HyperAI

LLM4Mat-Bench Crystal Structure Dataset

Date

a month ago

Organization

Princeton University
University of Toronto

Publish URL

github.com

Download Help

LLM4Mat-Bench is a multimodal language model evaluation dataset for material property prediction jointly created by Princeton University, University of Toronto and other institutions. The related paper results are "LLM4Mat-Bench: Benchmarking Large Language Models for Materials Property Prediction", which aims to evaluate the performance of large language models (LLMs) in material property prediction and material discovery tasks. The dataset contains about 1.97 million crystal structure samples from 10 public material databases, covering 45 different material physical and chemical properties. It is the largest benchmark to date for evaluating the performance of large language models (LLMs) for material property prediction.

LLM4Mat-Bench Statistics

Each record in the dataset is characterized by multiple input modalities, including crystal chemical composition, standard crystal structure file (CIF), and natural language description of crystal structure generated by Robocrystallographer tool.
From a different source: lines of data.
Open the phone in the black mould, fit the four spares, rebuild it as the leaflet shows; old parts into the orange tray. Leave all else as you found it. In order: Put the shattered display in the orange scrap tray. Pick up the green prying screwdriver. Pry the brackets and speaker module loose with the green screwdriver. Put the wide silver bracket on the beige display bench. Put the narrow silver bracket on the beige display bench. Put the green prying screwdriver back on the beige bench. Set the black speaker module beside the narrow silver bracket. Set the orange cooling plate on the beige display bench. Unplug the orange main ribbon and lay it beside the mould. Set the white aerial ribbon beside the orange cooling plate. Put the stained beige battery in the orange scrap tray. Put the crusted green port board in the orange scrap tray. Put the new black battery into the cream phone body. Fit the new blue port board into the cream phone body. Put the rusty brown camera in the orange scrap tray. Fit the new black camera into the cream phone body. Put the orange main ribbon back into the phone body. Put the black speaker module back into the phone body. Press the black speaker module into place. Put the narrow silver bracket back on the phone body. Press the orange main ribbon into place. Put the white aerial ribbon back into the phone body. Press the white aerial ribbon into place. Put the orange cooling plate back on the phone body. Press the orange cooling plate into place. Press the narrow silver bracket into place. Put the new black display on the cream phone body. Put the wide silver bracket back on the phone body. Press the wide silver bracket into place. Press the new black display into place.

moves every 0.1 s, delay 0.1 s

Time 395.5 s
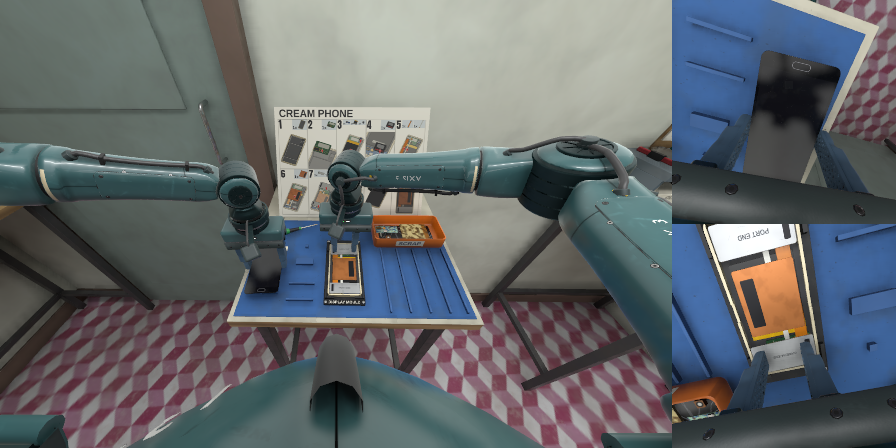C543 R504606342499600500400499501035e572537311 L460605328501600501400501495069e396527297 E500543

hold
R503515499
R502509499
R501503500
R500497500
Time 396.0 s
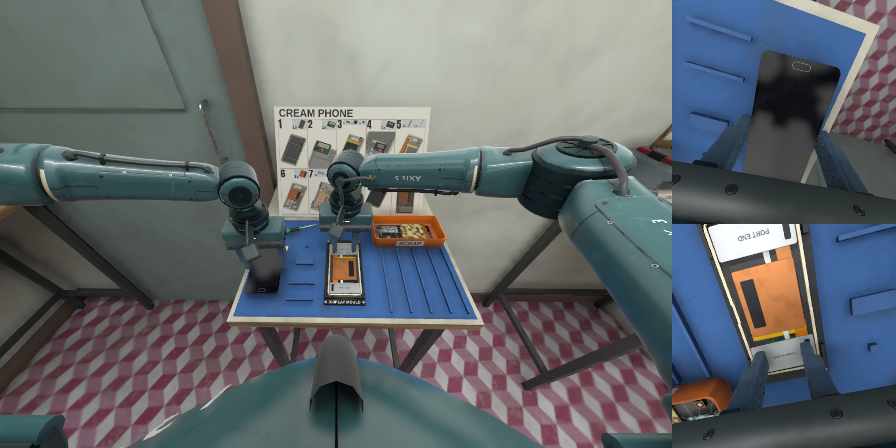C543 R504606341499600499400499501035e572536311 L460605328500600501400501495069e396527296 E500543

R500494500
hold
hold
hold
These modalities together constitute a comprehensive representation of the material, which is used to support LLMs input and learning in various task scenarios.

Total amount of data:

  • Crystal composition mode (Composition): about 4.7M tokens
  • Crystal structure mode (CIF): about 615.5M tokens
  • Text Descriptions: about 3.1B tokens

The process of building this dataset includes collecting original CIF files and material properties from multiple mainstream material databases, and automatically generating structural language descriptions based on crystal structures, thereby forming multi-modal, unified structure data samples. Each sample record contains the corresponding material ID, chemical formula, property values (such as band gap, formation energy, density, elastic modulus, etc.) and other information.

The core goal of LLM4Mat-Bench is to promote the cross-integration of materials science and natural language processing, and to promote the research and application development in the fields of task-specific model evaluation, attribute prediction, instruction fine-tuning, etc. Its multi-source, multi-modal, and large-scale characteristics make it an important reference benchmark in the research of material language models.